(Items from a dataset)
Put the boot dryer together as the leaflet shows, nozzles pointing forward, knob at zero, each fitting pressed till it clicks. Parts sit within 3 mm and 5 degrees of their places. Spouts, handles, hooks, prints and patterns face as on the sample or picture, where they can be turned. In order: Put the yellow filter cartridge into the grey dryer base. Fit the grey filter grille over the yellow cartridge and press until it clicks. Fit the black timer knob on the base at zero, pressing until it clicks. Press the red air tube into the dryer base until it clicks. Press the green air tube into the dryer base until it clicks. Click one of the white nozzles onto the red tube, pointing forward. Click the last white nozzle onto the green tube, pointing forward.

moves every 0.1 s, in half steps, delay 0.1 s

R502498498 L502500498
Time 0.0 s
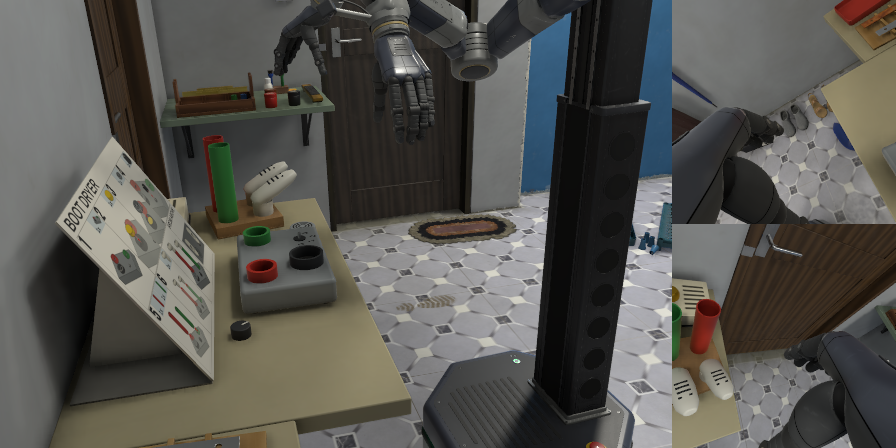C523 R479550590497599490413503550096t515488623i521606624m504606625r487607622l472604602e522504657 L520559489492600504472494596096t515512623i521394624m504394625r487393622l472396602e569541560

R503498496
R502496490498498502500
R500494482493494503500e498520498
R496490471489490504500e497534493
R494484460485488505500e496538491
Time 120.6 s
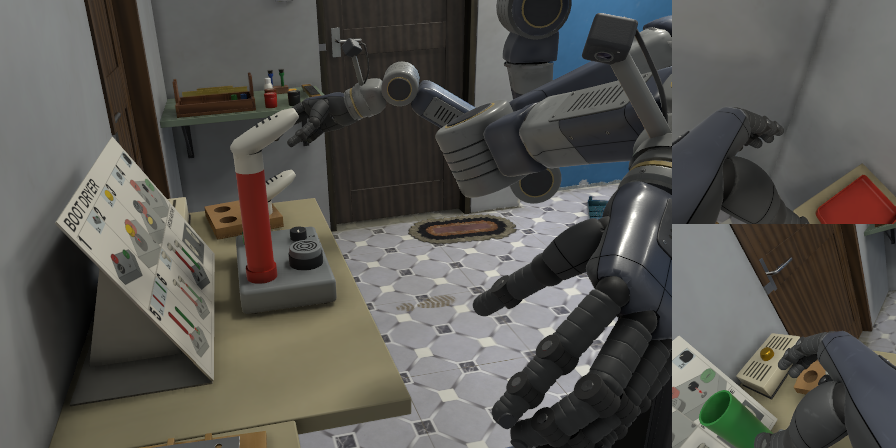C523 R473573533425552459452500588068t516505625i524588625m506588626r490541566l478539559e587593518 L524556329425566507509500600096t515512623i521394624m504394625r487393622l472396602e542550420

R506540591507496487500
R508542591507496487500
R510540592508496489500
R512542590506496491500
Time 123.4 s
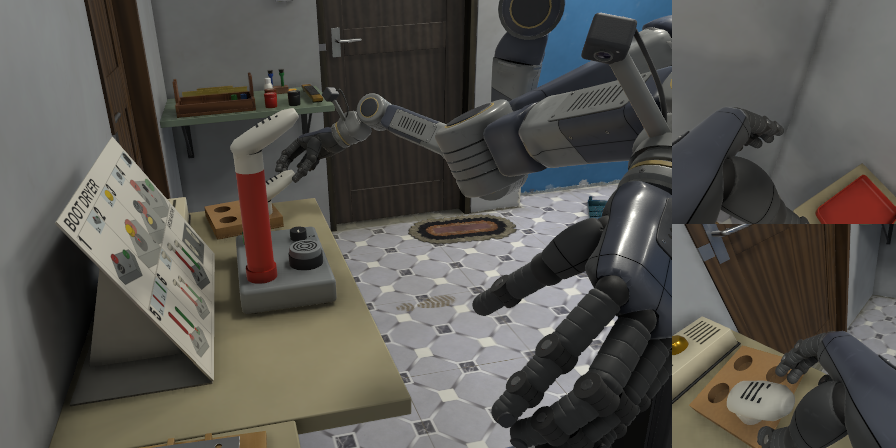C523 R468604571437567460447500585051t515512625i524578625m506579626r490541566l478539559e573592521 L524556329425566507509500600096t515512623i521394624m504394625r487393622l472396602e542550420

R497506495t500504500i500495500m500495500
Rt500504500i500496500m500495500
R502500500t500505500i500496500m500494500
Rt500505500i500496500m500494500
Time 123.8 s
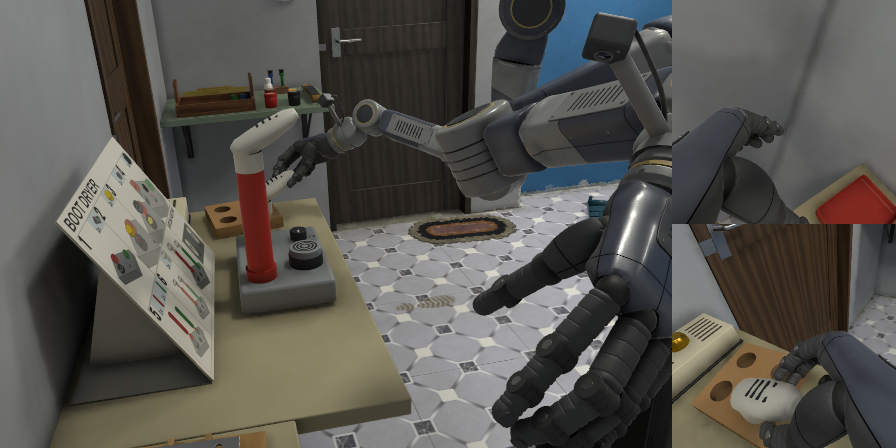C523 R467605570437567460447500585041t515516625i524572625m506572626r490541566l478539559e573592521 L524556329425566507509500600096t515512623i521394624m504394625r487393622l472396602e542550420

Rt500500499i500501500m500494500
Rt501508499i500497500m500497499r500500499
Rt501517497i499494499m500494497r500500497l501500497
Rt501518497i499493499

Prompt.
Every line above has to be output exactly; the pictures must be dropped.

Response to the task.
Put the boot dryer together as the leaflet shows, nozzles pointing forward, knob at zero, each fitting pressed till it clicks. Parts sit within 3 mm and 5 degrees of their places. Spouts, handles, hooks, prints and patterns face as on the sample or picture, where they can be turned. In order: Put the yellow filter cartridge into the grey dryer base. Fit the grey filter grille over the yellow cartridge and press until it clicks. Fit the black timer knob on the base at zero, pressing until it clicks. Press the red air tube into the dryer base until it clicks. Press the green air tube into the dryer base until it clicks. Click one of the white nozzles onto the red tube, pointing forward. Click the last white nozzle onto the green tube, pointing forward.

moves every 0.1 s, in half steps, delay 0.1 s

R502498498 L502500498
Time 0.0 s
C523 R479550590497599490413503550096t515488623i521606624m504606625r487607622l472604602e522504657 L520559489492600504472494596096t515512623i521394624m504394625r487393622l472396602e569541560

R503498496
R502496490498498502500
R500494482493494503500e498520498
R496490471489490504500e497534493
R494484460485488505500e496538491
Time 120.6 s
C523 R473573533425552459452500588068t516505625i524588625m506588626r490541566l478539559e587593518 L524556329425566507509500600096t515512623i521394624m504394625r487393622l472396602e542550420

R506540591507496487500
R508542591507496487500
R510540592508496489500
R512542590506496491500
Time 123.4 s
C523 R468604571437567460447500585051t515512625i524578625m506579626r490541566l478539559e573592521 L524556329425566507509500600096t515512623i521394624m504394625r487393622l472396602e542550420

R497506495t500504500i500495500m500495500
Rt500504500i500496500m500495500
R502500500t500505500i500496500m500494500
Rt500505500i500496500m500494500
Time 123.8 s
C523 R467605570437567460447500585041t515516625i524572625m506572626r490541566l478539559e573592521 L524556329425566507509500600096t515512623i521394624m504394625r487393622l472396602e542550420

Rt500500499i500501500m500494500
Rt501508499i500497500m500497499r500500499
Rt501517497i499494499m500494497r500500497l501500497
Rt501518497i499493499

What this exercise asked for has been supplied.